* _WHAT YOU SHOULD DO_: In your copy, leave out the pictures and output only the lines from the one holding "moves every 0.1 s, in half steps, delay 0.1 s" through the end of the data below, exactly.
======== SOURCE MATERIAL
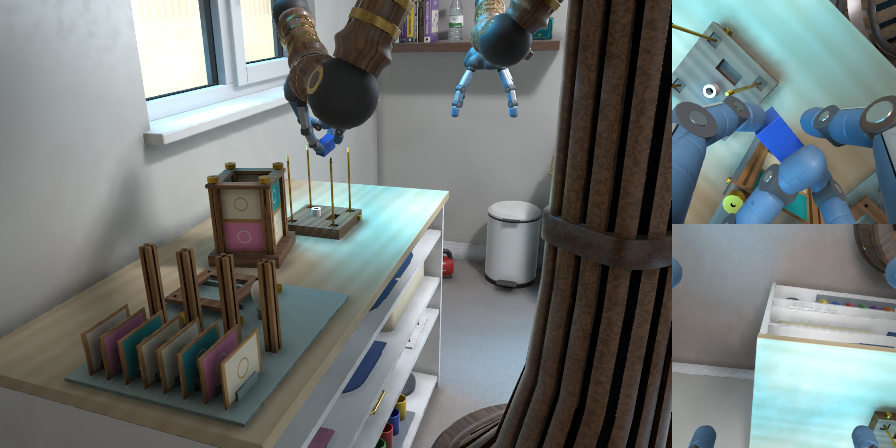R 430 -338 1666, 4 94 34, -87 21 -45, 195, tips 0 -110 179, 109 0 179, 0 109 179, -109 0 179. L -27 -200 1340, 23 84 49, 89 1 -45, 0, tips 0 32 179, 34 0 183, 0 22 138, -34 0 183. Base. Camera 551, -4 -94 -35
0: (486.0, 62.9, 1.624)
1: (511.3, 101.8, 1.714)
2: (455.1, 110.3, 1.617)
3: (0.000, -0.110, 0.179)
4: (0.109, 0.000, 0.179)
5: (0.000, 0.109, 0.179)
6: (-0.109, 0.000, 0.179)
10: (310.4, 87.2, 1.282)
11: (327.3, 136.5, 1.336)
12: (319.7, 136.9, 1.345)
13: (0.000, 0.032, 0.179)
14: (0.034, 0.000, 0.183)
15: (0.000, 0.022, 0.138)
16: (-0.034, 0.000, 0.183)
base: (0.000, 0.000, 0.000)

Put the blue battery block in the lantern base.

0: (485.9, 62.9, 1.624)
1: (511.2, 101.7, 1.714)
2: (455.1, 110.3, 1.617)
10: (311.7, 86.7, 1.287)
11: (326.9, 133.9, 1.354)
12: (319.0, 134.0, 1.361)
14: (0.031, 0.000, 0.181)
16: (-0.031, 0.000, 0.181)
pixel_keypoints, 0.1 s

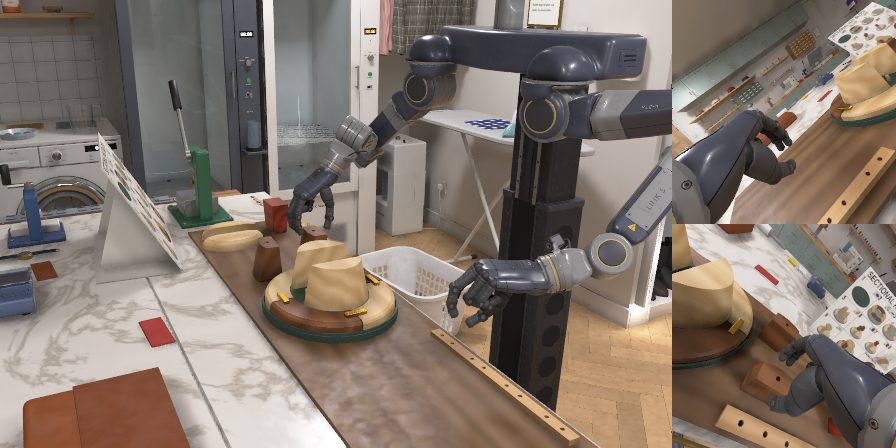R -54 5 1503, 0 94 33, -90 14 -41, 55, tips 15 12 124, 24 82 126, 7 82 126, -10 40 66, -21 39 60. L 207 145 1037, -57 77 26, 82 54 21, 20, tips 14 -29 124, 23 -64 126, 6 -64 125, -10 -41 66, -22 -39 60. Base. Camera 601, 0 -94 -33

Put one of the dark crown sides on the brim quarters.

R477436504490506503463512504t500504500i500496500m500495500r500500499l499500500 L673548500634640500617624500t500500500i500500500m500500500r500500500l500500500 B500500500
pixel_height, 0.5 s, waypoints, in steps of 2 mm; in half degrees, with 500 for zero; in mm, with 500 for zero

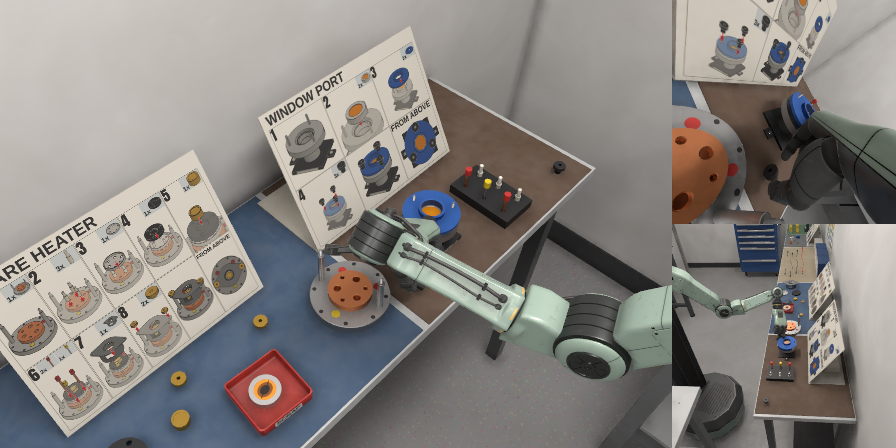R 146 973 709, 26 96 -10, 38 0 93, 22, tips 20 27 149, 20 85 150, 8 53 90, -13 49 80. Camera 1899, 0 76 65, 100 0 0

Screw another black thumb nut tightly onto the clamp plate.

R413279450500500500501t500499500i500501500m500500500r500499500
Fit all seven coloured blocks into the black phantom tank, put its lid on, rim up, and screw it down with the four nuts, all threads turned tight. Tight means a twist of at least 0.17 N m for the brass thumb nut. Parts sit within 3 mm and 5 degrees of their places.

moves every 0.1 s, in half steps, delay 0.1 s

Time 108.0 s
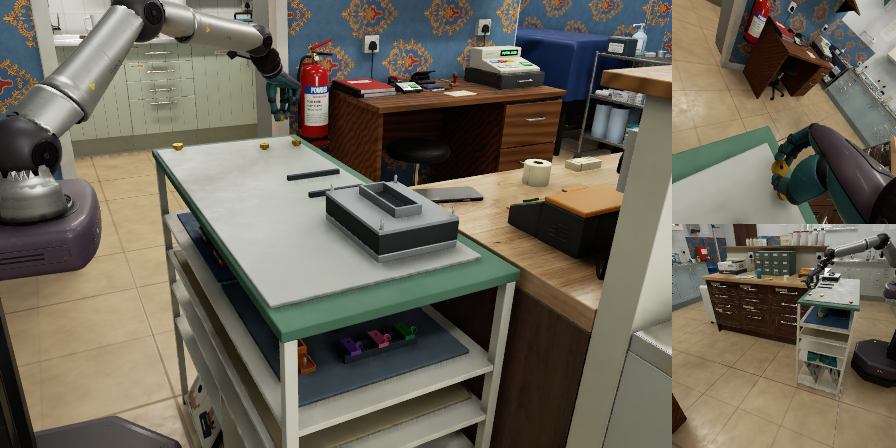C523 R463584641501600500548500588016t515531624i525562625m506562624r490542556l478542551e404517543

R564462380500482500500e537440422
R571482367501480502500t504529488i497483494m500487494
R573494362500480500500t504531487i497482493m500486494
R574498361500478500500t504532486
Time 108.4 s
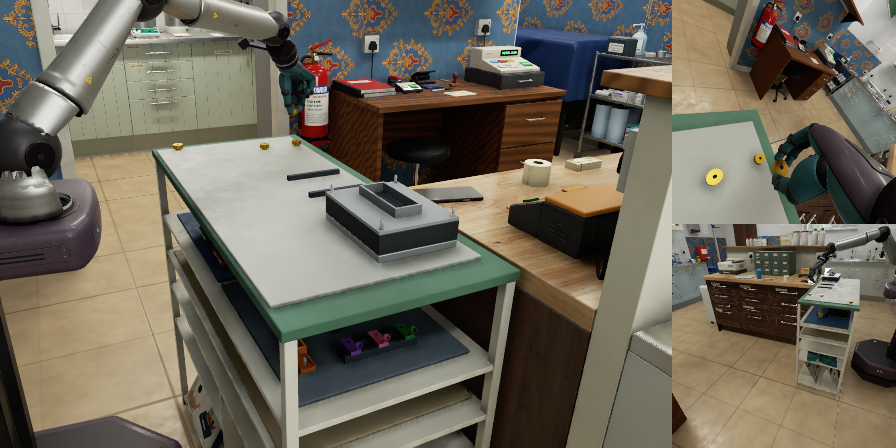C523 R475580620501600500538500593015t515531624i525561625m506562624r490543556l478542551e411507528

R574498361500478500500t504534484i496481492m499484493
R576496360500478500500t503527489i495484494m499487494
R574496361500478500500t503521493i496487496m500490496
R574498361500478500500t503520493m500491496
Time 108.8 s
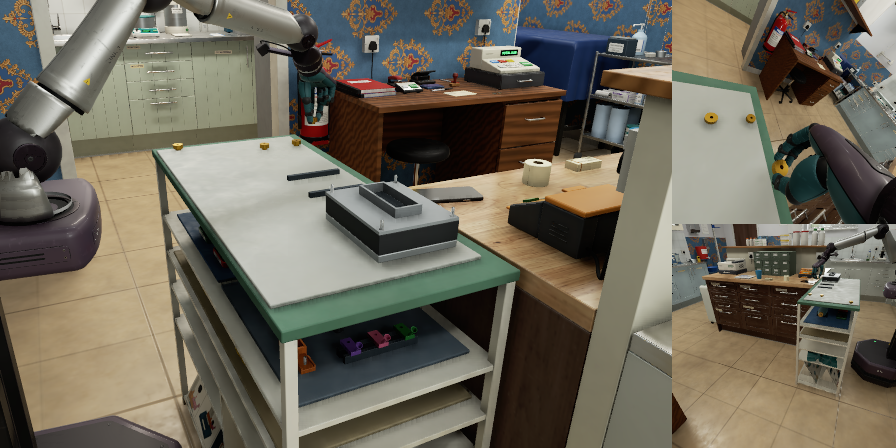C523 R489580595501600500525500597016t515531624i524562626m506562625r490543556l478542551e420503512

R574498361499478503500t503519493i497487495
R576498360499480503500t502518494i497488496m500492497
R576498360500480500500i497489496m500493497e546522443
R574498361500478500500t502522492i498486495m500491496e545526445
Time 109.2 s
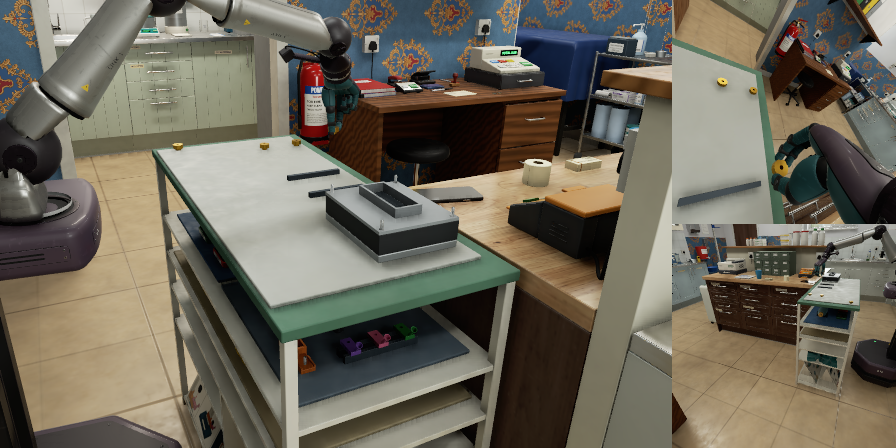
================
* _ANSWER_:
moves every 0.1 s, in half steps, delay 0.1 s

Time 108.0 s
C523 R463584641501600500548500588016t515531624i525562625m506562624r490542556l478542551e404517543

R564462380500482500500e537440422
R571482367501480502500t504529488i497483494m500487494
R573494362500480500500t504531487i497482493m500486494
R574498361500478500500t504532486
Time 108.4 s
C523 R475580620501600500538500593015t515531624i525561625m506562624r490543556l478542551e411507528

R574498361500478500500t504534484i496481492m499484493
R576496360500478500500t503527489i495484494m499487494
R574496361500478500500t503521493i496487496m500490496
R574498361500478500500t503520493m500491496
Time 108.8 s
C523 R489580595501600500525500597016t515531624i524562626m506562625r490543556l478542551e420503512

R574498361499478503500t503519493i497487495
R576498360499480503500t502518494i497488496m500492497
R576498360500480500500i497489496m500493497e546522443
R574498361500478500500t502522492i498486495m500491496e545526445
Time 109.2 s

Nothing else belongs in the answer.